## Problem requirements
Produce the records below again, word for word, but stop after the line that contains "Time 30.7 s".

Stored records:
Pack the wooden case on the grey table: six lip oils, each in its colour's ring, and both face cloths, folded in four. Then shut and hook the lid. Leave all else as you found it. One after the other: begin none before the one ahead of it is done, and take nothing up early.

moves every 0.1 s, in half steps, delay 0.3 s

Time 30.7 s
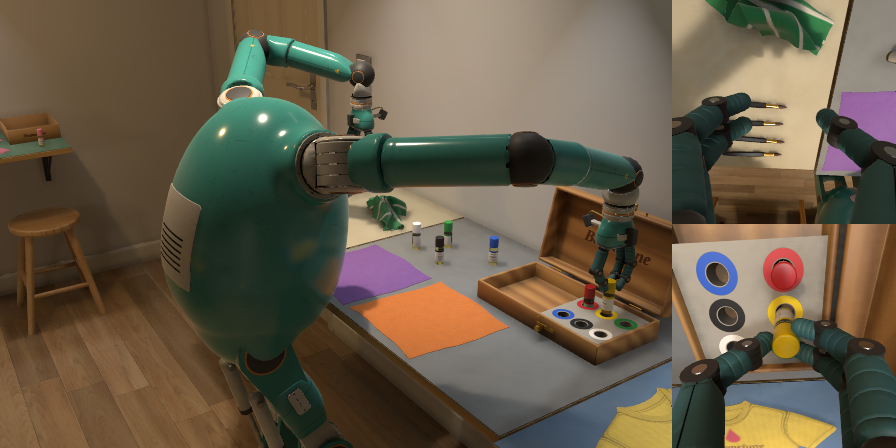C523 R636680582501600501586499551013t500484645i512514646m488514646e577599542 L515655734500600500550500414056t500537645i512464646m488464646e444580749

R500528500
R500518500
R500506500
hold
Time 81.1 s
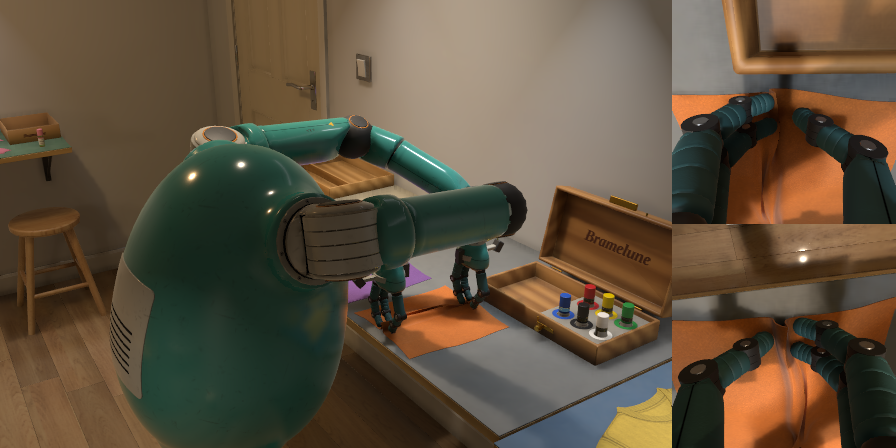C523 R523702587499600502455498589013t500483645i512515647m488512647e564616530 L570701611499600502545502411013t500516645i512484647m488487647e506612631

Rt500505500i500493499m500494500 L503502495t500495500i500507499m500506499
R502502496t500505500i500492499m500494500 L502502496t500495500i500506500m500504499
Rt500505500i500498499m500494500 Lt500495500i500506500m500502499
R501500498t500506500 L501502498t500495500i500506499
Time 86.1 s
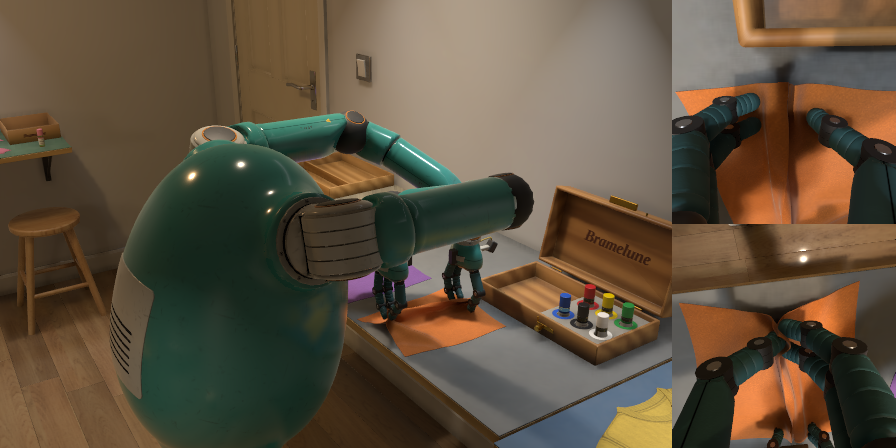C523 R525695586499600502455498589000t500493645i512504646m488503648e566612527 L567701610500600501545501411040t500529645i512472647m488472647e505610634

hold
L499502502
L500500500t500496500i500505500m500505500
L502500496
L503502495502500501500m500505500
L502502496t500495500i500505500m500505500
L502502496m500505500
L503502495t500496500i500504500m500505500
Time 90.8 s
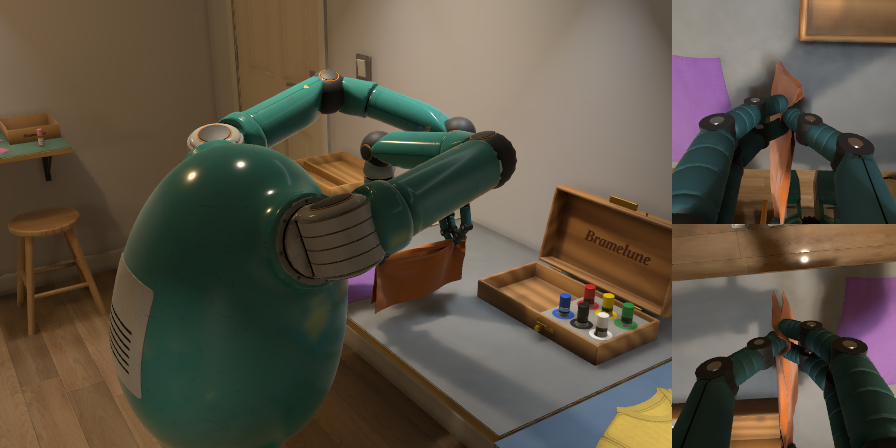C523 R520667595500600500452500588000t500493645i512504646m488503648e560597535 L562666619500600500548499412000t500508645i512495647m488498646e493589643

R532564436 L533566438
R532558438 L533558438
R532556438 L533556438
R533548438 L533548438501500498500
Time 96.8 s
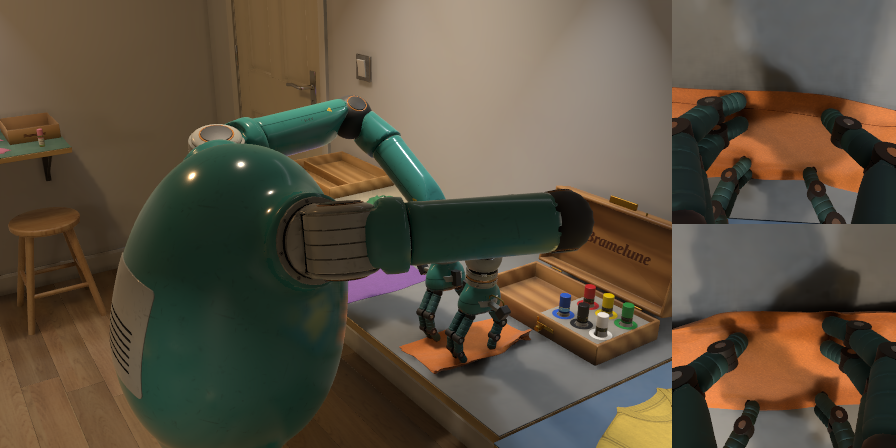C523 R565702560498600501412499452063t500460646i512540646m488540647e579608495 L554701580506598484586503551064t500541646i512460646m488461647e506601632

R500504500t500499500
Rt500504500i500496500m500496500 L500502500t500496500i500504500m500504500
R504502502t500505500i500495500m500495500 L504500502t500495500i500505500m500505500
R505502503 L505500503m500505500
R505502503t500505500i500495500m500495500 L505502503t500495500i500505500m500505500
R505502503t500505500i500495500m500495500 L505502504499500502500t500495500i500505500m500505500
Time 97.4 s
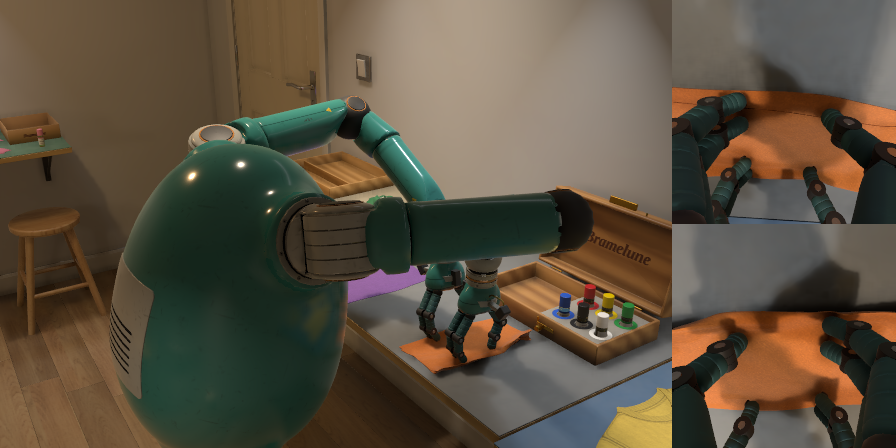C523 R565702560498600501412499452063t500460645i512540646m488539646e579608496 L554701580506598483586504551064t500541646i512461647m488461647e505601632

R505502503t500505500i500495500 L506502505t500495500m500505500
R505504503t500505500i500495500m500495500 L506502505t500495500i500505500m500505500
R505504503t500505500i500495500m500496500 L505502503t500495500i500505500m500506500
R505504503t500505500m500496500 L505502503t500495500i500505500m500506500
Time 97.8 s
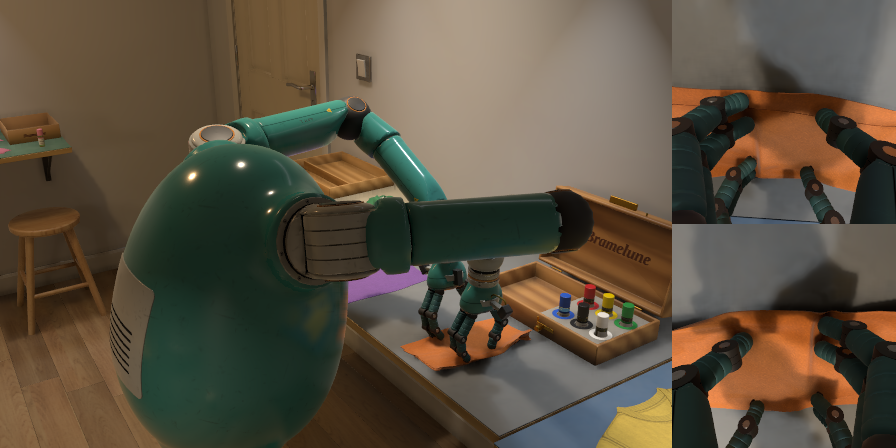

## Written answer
Pack the wooden case on the grey table: six lip oils, each in its colour's ring, and both face cloths, folded in four. Then shut and hook the lid. Leave all else as you found it. One after the other: begin none before the one ahead of it is done, and take nothing up early.

moves every 0.1 s, in half steps, delay 0.3 s

Time 30.7 s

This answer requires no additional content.